Advertisement

Blind Twins Share a Special Vision of Radio’s Past : Broadcasting: John and Larry Gassman, 39, have turned their passion for the old-time drama of the airwaves into a weekly show on KPCC.

Share
TIMES STAFF WRITER

John and Larry Gassman have never seen a picture of Superman. They can’t. Born more than two months premature, their optic nerves never matured enough to allow them to ever see anything.

So they listen instead. Since childhood, the 39-year-old identical twins have been hooked on radio dramas, listening to shows that allow them to use their imaginations to follow the red-caped Man of Steel as he leaped tall buildings in a single bound.

“One of our earliest memories is hearing a radio drama when we were 5 or 6,” said John, who along with his brother has developed a zealous determination to never let the recordings of old-time radio dramas such as “Superman,” “Gunsmoke” and “The Green Hornet” vanish from the airwaves.

Advertisement

Their collection of nearly 20,000 reel-to-reel tapes of vintage shows lines the walls and spreads onto the floor of the family room-turned-studio, from which the Gassmans produce a weekly show of classic radio drama for KPCC-FM (89.3) in Pasadena.

John walks slowly among the stacks of tapes on the floor, some recently deposited on the carpet of their Whittier home by the Northridge earthquake. He puts on headphones as he nears a table covered in reel-to-reel tape machines.

“Oh great, now I can’t hear where I’m going,” he mumbles, reaching his hands out.

“Well, it’s never stopped you before,” said Larry, who is already seated in front of his microphone.

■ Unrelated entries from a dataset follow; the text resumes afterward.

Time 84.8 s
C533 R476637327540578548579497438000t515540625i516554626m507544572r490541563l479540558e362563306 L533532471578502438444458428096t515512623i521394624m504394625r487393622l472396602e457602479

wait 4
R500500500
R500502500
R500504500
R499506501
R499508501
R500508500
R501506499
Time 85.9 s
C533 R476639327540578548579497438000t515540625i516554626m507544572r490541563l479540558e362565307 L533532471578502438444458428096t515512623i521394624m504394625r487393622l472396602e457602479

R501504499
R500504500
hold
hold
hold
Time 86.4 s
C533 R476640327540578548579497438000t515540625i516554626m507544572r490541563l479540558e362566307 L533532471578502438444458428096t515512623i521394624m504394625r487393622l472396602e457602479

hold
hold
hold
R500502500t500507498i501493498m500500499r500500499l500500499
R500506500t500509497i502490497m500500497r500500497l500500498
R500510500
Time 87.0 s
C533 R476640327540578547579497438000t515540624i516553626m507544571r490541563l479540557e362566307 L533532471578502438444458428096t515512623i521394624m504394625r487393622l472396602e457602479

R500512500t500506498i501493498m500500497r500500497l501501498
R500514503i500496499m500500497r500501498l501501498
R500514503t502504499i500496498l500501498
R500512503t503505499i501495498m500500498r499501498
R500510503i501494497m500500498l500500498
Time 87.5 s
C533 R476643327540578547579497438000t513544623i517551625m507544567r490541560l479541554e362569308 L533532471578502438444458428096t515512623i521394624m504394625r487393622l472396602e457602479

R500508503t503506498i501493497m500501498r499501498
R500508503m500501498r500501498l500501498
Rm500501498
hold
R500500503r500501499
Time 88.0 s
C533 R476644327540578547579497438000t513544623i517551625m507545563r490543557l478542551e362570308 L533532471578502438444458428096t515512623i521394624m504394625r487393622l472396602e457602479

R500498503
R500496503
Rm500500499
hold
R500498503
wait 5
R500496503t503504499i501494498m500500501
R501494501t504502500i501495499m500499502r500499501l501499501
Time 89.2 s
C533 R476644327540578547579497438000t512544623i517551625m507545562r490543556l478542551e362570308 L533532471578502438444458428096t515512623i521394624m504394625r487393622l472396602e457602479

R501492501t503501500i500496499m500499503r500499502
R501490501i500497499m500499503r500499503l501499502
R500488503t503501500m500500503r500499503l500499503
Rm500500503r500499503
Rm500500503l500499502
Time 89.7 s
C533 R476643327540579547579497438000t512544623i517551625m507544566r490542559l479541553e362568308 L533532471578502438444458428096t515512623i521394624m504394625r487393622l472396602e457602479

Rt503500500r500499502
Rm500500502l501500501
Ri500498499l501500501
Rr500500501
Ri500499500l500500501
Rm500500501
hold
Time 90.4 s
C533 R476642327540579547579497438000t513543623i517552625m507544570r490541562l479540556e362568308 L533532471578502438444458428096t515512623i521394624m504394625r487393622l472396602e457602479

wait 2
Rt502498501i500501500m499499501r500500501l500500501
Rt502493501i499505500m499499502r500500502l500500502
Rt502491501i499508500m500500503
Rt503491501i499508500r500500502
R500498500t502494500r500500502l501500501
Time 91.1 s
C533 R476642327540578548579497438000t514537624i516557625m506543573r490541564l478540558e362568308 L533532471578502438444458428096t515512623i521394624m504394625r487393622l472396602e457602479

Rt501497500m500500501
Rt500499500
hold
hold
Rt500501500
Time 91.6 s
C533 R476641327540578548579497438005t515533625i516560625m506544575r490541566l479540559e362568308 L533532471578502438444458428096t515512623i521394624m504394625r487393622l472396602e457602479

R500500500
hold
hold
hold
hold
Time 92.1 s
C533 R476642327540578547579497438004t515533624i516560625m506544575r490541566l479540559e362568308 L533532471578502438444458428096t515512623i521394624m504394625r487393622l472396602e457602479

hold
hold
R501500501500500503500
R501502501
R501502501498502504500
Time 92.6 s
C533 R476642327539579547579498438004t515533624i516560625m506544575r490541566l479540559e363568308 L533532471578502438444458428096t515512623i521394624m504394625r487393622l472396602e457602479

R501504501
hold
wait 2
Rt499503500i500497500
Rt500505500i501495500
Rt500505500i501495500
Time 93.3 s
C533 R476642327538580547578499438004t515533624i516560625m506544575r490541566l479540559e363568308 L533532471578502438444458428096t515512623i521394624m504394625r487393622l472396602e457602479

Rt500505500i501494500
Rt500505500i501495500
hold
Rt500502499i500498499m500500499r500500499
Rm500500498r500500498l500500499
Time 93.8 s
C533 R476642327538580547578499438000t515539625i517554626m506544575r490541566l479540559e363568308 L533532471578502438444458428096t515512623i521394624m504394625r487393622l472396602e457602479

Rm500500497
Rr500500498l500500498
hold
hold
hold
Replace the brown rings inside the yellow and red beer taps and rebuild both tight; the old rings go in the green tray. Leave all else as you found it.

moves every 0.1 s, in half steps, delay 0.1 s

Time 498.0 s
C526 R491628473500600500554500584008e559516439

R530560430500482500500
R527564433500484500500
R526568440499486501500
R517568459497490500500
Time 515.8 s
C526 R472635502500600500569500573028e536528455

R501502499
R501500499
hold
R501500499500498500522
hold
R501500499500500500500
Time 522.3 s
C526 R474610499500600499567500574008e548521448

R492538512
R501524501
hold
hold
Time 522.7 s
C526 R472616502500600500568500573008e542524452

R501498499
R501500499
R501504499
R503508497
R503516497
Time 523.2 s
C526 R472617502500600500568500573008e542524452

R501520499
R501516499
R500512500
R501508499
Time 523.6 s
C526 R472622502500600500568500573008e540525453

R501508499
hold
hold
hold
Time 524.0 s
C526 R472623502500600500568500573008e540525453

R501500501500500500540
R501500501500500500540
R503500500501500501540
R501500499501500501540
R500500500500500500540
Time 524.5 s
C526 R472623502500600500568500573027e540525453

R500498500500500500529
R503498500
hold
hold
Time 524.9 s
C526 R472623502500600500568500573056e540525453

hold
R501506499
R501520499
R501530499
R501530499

Their fingers dance deftly across the dials of their tape recorders and then the two launch into the introduction to their show, “Same Time, Same Channel” (heard Sundays from 5 to 7 p.m.).

“Got a lot of variety on the show this week,” John says. He adds that the herniated disc that was pinching the nerves in Larry’s neck has been removed.

“But we’ve found you can’t play the disc (on a turntable) with acupuncture needles after all,” John says. “So stop calling.”

“You’ve got a lot of nerve mentioning that,” Larry quips.

The show is timed using a talking clock that quietly rattles off 10-second increments in a canned digital voice out of range of the microphones, and their talking watches have a crowing-rooster alarm to stop them from running over.

Advertisement

The brothers still make their tapes on reel-to-reel recorders.

“It’s harder to use the new tape recorders,” Larry says. “We’ve always had to do everything by feel and sound, and the new buttons don’t make any noise.”

Most of their collection is taped from records donated by radio drama stars, such as the late Vincent Price, John says. The 16-inch discs captured about 15 minutes of performance on each side of an aluminum-based record. During World War II, such records were made on glass to save the metal for the war effort.

“We put ads in the papers when we started collecting, and word spread from word-of-mouth that we wanted the recordings,” John says. “People are usually glad to give (the records) to us because we have the turntables to play them and the equipment to preserve the discs,” which are very fragile.

KPCC is a public radio station broadcasting from Pasadena City College, so the brothers do their show for free. They get by on Social Security and a little money they make from singing with a local barbershop quartet.

The Gassmans started playing records at Rio Hondo College in the early 1970s. After earning degrees in communications from Cal Poly Pomona, they got their chance to fill the radio drama slot at KPCC in 1980 after an announcer moved to Arizona. They’ve been spinning stacks of old records ever since.

“They’re remarkable guys, and their knowledge and love of radio as an art form is just very special” said KPCC Program and News Director Larry Mantle, who has worked with the Gassmans for a decade.

Advertisement

“(The Gassmans) appreciate a lot of things that made radio exciting before market-driven companies got into it,” Mantle said. “So much of what we hear today on radio is commercialized and dull.”

Not that radio drama is making it big-time. Arbitron ratings show that they attract about 15,000 listeners during their two-hour broadcasts. By comparison, KLSX’s Howard Stern pulls in about 1.2 million listeners each morning.

The Gassmans continued to break new ground when they covered the Rose Parade for KPCC from 1987 to 1989. Their broadcasts, which won an advertising industry award, were the result of tours of the floats in which they were allowed to clamber all over the petal-covered creations and literally feel their sizes, shapes and textures.

“We were really popular because we described all the floats in detail, and nobody does that any more on TV. But we never got to drive one. I always wish we’d gotten to drive a float--we asked but we couldn’t because of insurance,” John said.